Building AI-Powered Applications: A Practical Framework

Integrating AI capabilities into a product is technically straightforward. Building something that works reliably, scales affordably, and handles the ways AI systems fail — that requires more careful thinking.

Start with the failure cases

Before building any AI feature, ask: what happens when the model gets it wrong? For many applications, the answer has major design implications.

If the model suggests a product recommendation and gets it wrong, the user gets an unhelpful suggestion. If the model fills in a legal document and gets it wrong, you have a real problem.

Classify your use case by failure cost:

• Low failure cost: Suggestions, recommendations, draft generation. Users verify the output before acting.
• Medium failure cost: Automated emails, summaries, classifications that inform decisions.
• High failure cost: Autonomous actions, financial calculations, medical or legal content.

For high-failure-cost applications, design human review into the system from the start.

The interface between AI and users

A common mistake is treating an LLM call as a black box that returns the right answer. Users will get wrong answers. The system needs to communicate uncertainty and enable correction.

Design choices that reduce the cost of AI errors:

• Show the source of AI-generated information (what document, what data)
• Make it easy for users to edit or reject AI suggestions
• Use confidence-based UI (show "I'm not sure" when uncertainty is high)
• Provide fallbacks when AI fails (fall back to search, or to a human queue)

Choosing the right AI approach

Not every problem needs a large language model. Common approaches in order of increasing complexity:

Rule-based classification: If you're classifying text into a small set of categories with clear rules, regex or simple keyword matching may be sufficient and more reliable.

Fine-tuned classifiers: Small models fine-tuned for specific classification tasks outperform large LLMs on those tasks and cost a fraction of the price.

Embedding-based search: For semantic search or recommendation, embedding models + vector search often work better and cheaper than generating answers with an LLM.

LLM with retrieval (RAG): For answering questions against a knowledge base, retrieve relevant documents and provide them as context.

LLM with tools: For tasks requiring multiple steps, calculations, or real-time data, give the model tools to call.

Fine-tuned LLM: For consistent tone, format, or domain-specific behavior that prompting cannot reliably achieve.

Start simple. Evaluate whether simpler approaches meet requirements before reaching for LLMs.

Cost and latency

LLM API calls are not free, and for high-volume applications, cost can become significant quickly.

Key levers:

• Model selection: Smaller models (GPT-4o-mini, Claude Haiku) cost 10–50x less than flagship models and are adequate for many tasks.
• Caching: Cache responses to identical or semantically similar queries.
• Prompt optimization: Shorter prompts cost less. Eliminate instructions that don't improve outputs.
• Streaming: Return tokens as they're generated rather than waiting for the full response, improving perceived latency.

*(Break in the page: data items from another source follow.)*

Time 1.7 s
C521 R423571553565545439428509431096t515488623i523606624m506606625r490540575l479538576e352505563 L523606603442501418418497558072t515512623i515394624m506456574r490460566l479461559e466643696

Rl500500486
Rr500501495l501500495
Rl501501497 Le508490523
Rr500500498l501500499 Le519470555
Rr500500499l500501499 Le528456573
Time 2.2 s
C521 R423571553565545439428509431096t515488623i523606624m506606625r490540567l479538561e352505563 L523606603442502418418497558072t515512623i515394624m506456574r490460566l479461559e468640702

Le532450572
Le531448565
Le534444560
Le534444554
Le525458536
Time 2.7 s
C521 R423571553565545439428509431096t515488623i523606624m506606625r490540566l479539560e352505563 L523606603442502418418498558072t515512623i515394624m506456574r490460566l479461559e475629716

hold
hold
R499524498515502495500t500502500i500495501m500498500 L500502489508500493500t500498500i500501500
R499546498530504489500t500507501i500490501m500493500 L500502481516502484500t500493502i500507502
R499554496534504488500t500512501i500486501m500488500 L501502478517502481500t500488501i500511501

Measure actual API costs in staging before going to production. Usage patterns often surprise.

Prompt management

Prompts are code — they should be versioned, tested, and reviewed like any other code. Embedding prompts directly in application code is a common early mistake.

A practical setup:

• Store prompts in a configuration file or dedicated prompt store
• Version prompts alongside model version and model configuration
• Test prompts on a representative evaluation set before deploying changes
• Log prompt/response pairs in production (with appropriate privacy controls) for debugging and evaluation

Evaluation

AI systems are harder to test than deterministic code. The output for a given input can vary, and "correctness" is often subjective. Despite this, you need evaluation to make confident changes.

Approaches:

• Golden set evaluation: Curate a set of inputs with expected outputs and run new prompts/models against them
• LLM-as-judge: Use a capable LLM to evaluate outputs against criteria
• Human evaluation: Sample production outputs and have humans rate quality
• A/B testing: Run variants in production and measure user-facing metrics

Combine these approaches. Golden sets catch regressions; human evaluation catches things the golden set doesn't cover.

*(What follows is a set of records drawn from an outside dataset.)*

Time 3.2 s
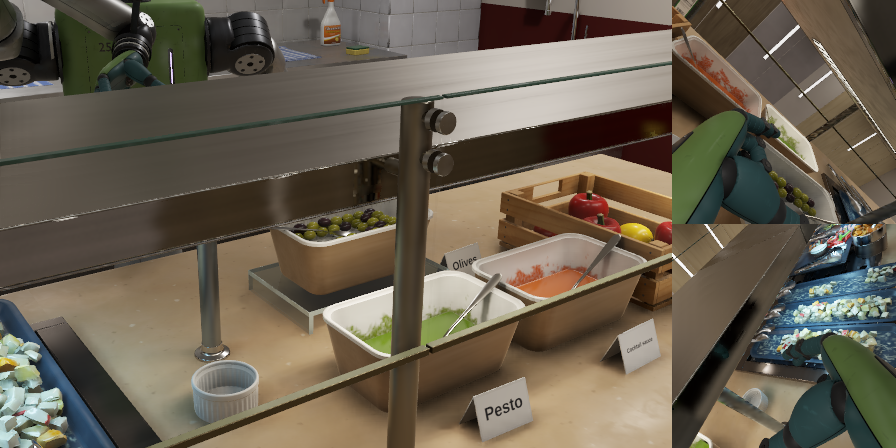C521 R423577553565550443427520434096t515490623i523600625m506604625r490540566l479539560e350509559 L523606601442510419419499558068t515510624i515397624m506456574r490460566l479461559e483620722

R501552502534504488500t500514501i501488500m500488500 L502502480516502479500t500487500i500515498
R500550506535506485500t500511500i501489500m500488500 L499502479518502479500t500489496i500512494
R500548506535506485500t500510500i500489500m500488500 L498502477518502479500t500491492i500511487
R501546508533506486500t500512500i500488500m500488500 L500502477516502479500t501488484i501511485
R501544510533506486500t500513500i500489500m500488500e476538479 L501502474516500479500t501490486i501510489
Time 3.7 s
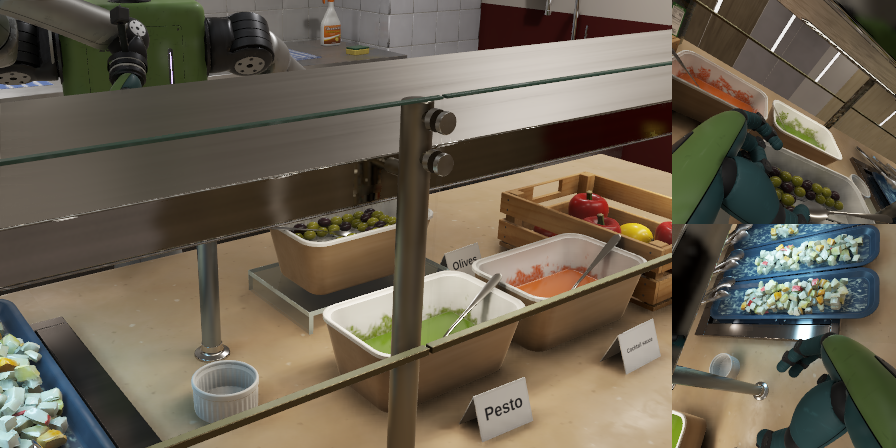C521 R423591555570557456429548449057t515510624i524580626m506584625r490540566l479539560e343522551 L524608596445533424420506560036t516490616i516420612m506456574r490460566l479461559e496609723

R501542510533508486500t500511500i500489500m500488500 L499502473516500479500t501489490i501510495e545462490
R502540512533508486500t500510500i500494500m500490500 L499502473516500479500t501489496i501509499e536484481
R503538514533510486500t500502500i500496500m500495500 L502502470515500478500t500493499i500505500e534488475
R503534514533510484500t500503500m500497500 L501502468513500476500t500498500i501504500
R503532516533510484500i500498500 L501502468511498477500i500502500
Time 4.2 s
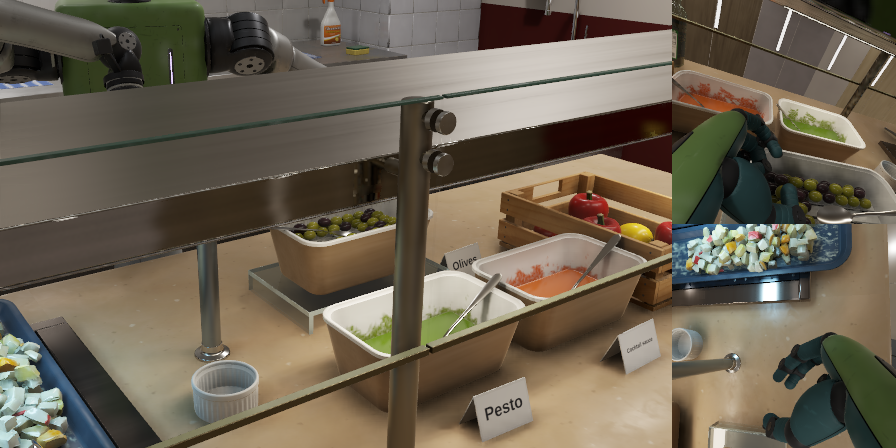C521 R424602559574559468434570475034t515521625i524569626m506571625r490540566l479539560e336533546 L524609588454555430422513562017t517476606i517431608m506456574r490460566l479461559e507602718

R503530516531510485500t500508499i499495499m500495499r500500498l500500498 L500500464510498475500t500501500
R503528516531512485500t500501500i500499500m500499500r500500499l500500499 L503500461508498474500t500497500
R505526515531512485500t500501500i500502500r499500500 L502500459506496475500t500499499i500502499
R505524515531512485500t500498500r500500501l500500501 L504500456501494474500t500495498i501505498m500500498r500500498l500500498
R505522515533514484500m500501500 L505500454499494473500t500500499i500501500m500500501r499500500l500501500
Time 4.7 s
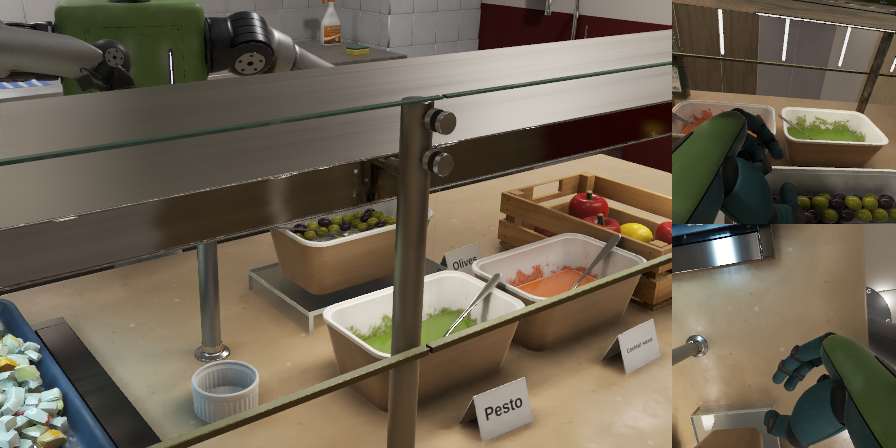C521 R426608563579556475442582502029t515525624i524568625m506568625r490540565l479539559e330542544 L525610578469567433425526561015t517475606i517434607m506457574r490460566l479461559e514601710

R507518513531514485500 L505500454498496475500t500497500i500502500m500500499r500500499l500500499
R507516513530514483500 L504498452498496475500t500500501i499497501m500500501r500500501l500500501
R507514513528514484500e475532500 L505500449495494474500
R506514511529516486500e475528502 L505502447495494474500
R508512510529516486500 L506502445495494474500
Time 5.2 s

Observability in production

Standard application monitoring (uptime, error rates, latency) is necessary but not sufficient. You also need:

• Input/output logging: Sample and store prompt/response pairs for debugging
• Token usage tracking: Understand cost by feature and user segment
• Latency by model and operation: Identify bottlenecks
• Error categorization: Distinguish model errors from API failures from timeout issues

Summary

Building reliable AI applications requires thinking carefully about failure cases before building, choosing the simplest approach that works, designing for human review when failure costs are high, managing prompts as versioned code, evaluating systematically, and observing what actually happens in production. The AI capability is often the easy part; the reliability engineering is where most of the work happens.